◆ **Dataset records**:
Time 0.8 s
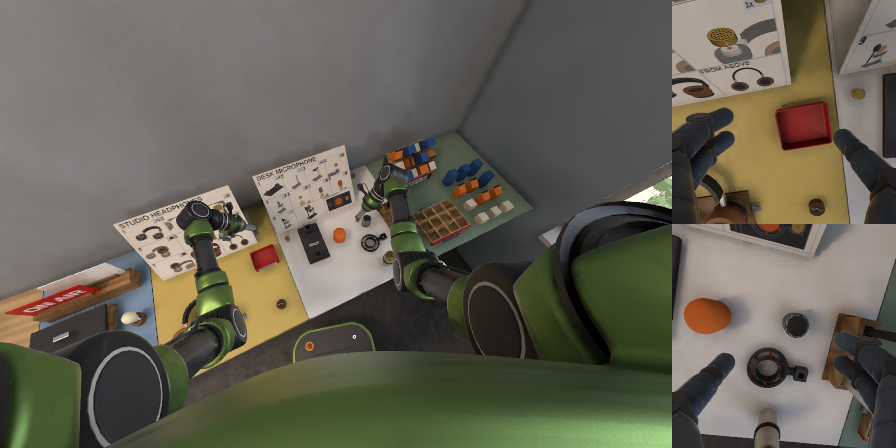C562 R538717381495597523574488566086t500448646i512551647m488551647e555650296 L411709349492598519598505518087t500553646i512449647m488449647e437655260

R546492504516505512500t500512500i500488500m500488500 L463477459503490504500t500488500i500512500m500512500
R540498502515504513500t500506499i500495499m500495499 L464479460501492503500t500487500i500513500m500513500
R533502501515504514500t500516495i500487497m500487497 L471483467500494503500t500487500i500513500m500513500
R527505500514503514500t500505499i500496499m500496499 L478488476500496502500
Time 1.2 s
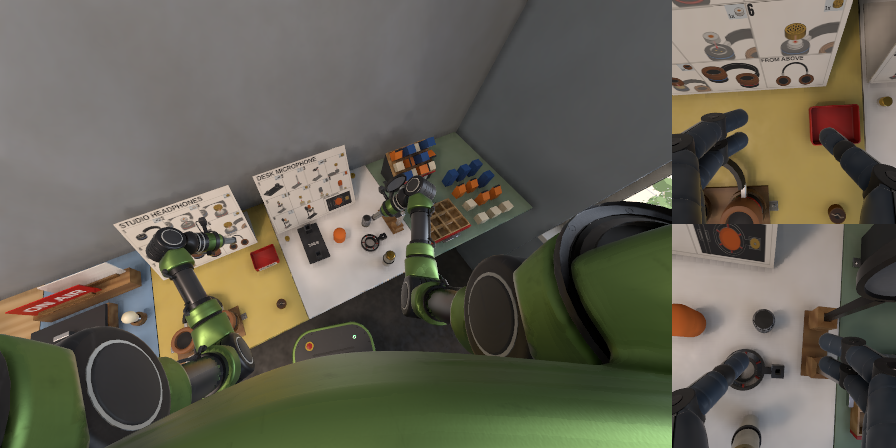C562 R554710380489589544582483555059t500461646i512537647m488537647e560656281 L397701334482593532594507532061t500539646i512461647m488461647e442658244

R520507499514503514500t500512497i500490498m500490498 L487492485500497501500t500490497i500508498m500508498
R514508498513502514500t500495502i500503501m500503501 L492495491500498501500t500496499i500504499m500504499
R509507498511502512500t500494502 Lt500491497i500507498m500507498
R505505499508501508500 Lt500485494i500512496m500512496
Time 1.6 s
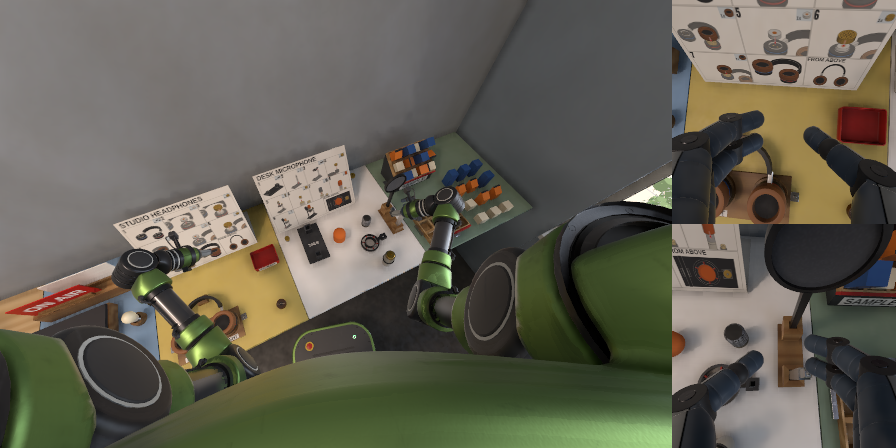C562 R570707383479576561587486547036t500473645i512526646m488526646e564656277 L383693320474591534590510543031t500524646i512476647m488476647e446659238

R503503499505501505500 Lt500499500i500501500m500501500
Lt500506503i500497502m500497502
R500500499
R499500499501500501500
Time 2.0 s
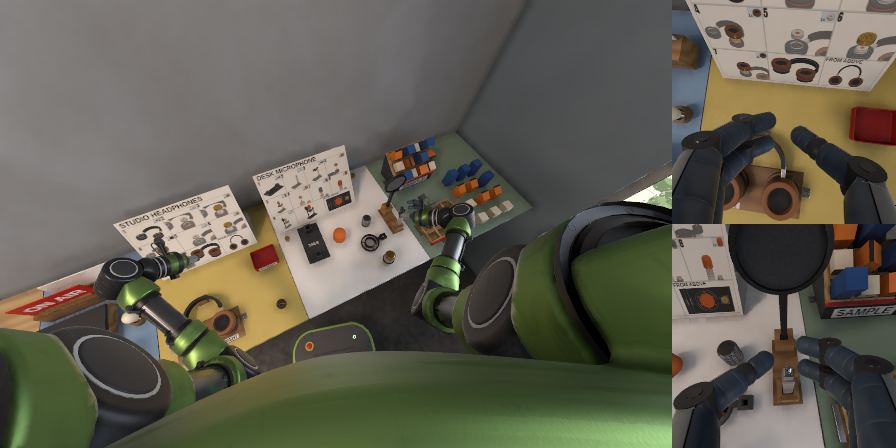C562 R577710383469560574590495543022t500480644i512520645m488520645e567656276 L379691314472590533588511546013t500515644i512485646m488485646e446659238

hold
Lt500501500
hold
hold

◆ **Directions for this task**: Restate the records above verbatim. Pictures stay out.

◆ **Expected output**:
Time 0.8 s
C562 R538717381495597523574488566086t500448646i512551647m488551647e555650296 L411709349492598519598505518087t500553646i512449647m488449647e437655260

R546492504516505512500t500512500i500488500m500488500 L463477459503490504500t500488500i500512500m500512500
R540498502515504513500t500506499i500495499m500495499 L464479460501492503500t500487500i500513500m500513500
R533502501515504514500t500516495i500487497m500487497 L471483467500494503500t500487500i500513500m500513500
R527505500514503514500t500505499i500496499m500496499 L478488476500496502500
Time 1.2 s
C562 R554710380489589544582483555059t500461646i512537647m488537647e560656281 L397701334482593532594507532061t500539646i512461647m488461647e442658244

R520507499514503514500t500512497i500490498m500490498 L487492485500497501500t500490497i500508498m500508498
R514508498513502514500t500495502i500503501m500503501 L492495491500498501500t500496499i500504499m500504499
R509507498511502512500t500494502 Lt500491497i500507498m500507498
R505505499508501508500 Lt500485494i500512496m500512496
Time 1.6 s
C562 R570707383479576561587486547036t500473645i512526646m488526646e564656277 L383693320474591534590510543031t500524646i512476647m488476647e446659238

R503503499505501505500 Lt500499500i500501500m500501500
Lt500506503i500497502m500497502
R500500499
R499500499501500501500
Time 2.0 s
C562 R577710383469560574590495543022t500480644i512520645m488520645e567656276 L379691314472590533588511546013t500515644i512485646m488485646e446659238

hold
Lt500501500
hold
hold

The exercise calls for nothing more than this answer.